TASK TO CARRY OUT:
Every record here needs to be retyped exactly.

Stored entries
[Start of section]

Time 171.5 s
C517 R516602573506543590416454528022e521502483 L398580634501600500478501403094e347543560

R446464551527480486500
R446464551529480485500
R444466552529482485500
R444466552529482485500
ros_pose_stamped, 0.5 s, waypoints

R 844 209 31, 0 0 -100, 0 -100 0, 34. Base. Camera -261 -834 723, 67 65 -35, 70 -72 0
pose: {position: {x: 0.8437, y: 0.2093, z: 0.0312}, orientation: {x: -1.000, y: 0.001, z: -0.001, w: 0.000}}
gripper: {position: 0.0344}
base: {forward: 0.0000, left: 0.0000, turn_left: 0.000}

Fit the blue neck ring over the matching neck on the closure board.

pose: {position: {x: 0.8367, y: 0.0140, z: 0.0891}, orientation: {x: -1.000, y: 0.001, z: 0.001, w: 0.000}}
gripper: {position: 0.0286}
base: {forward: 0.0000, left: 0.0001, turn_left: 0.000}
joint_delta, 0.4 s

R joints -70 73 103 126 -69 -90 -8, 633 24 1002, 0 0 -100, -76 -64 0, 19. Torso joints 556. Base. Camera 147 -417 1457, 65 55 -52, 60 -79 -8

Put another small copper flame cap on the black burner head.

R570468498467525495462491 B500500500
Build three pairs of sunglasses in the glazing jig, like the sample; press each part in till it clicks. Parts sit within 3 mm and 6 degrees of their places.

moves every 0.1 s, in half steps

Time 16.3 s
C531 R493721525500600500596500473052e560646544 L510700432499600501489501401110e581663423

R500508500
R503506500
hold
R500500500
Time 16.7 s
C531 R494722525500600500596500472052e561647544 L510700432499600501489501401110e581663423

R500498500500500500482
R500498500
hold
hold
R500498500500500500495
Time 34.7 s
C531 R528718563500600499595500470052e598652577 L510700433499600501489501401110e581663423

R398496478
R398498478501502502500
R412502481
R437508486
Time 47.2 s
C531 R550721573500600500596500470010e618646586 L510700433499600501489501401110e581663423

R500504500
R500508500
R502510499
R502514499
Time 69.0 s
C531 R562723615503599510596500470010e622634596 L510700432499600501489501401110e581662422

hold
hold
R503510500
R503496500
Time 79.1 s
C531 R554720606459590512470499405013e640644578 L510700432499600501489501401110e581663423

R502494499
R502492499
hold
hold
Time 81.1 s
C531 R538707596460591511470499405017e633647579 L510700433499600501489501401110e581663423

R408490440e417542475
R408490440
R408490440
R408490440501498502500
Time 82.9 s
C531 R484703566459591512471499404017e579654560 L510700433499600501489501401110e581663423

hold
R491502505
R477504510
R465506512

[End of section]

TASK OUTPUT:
Time 171.5 s
C517 R516602573506543590416454528022e521502483 L398580634501600500478501403094e347543560

R446464551527480486500
R446464551529480485500
R444466552529482485500
R444466552529482485500
ros_pose_stamped, 0.5 s, waypoints

R 844 209 31, 0 0 -100, 0 -100 0, 34. Base. Camera -261 -834 723, 67 65 -35, 70 -72 0
pose: {position: {x: 0.8437, y: 0.2093, z: 0.0312}, orientation: {x: -1.000, y: 0.001, z: -0.001, w: 0.000}}
gripper: {position: 0.0344}
base: {forward: 0.0000, left: 0.0000, turn_left: 0.000}

Fit the blue neck ring over the matching neck on the closure board.

pose: {position: {x: 0.8367, y: 0.0140, z: 0.0891}, orientation: {x: -1.000, y: 0.001, z: 0.001, w: 0.000}}
gripper: {position: 0.0286}
base: {forward: 0.0000, left: 0.0001, turn_left: 0.000}
joint_delta, 0.4 s

R joints -70 73 103 126 -69 -90 -8, 633 24 1002, 0 0 -100, -76 -64 0, 19. Torso joints 556. Base. Camera 147 -417 1457, 65 55 -52, 60 -79 -8

Put another small copper flame cap on the black burner head.

R570468498467525495462491 B500500500
Build three pairs of sunglasses in the glazing jig, like the sample; press each part in till it clicks. Parts sit within 3 mm and 6 degrees of their places.

moves every 0.1 s, in half steps

Time 16.3 s
C531 R493721525500600500596500473052e560646544 L510700432499600501489501401110e581663423

R500508500
R503506500
hold
R500500500
Time 16.7 s
C531 R494722525500600500596500472052e561647544 L510700432499600501489501401110e581663423

R500498500500500500482
R500498500
hold
hold
R500498500500500500495
Time 34.7 s
C531 R528718563500600499595500470052e598652577 L510700433499600501489501401110e581663423

R398496478
R398498478501502502500
R412502481
R437508486
Time 47.2 s
C531 R550721573500600500596500470010e618646586 L510700433499600501489501401110e581663423

R500504500
R500508500
R502510499
R502514499
Time 69.0 s
C531 R562723615503599510596500470010e622634596 L510700432499600501489501401110e581662422

hold
hold
R503510500
R503496500
Time 79.1 s
C531 R554720606459590512470499405013e640644578 L510700432499600501489501401110e581663423

R502494499
R502492499
hold
hold
Time 81.1 s
C531 R538707596460591511470499405017e633647579 L510700433499600501489501401110e581663423

R408490440e417542475
R408490440
R408490440
R408490440501498502500
Time 82.9 s
C531 R484703566459591512471499404017e579654560 L510700433499600501489501401110e581663423

hold
R491502505
R477504510
R465506512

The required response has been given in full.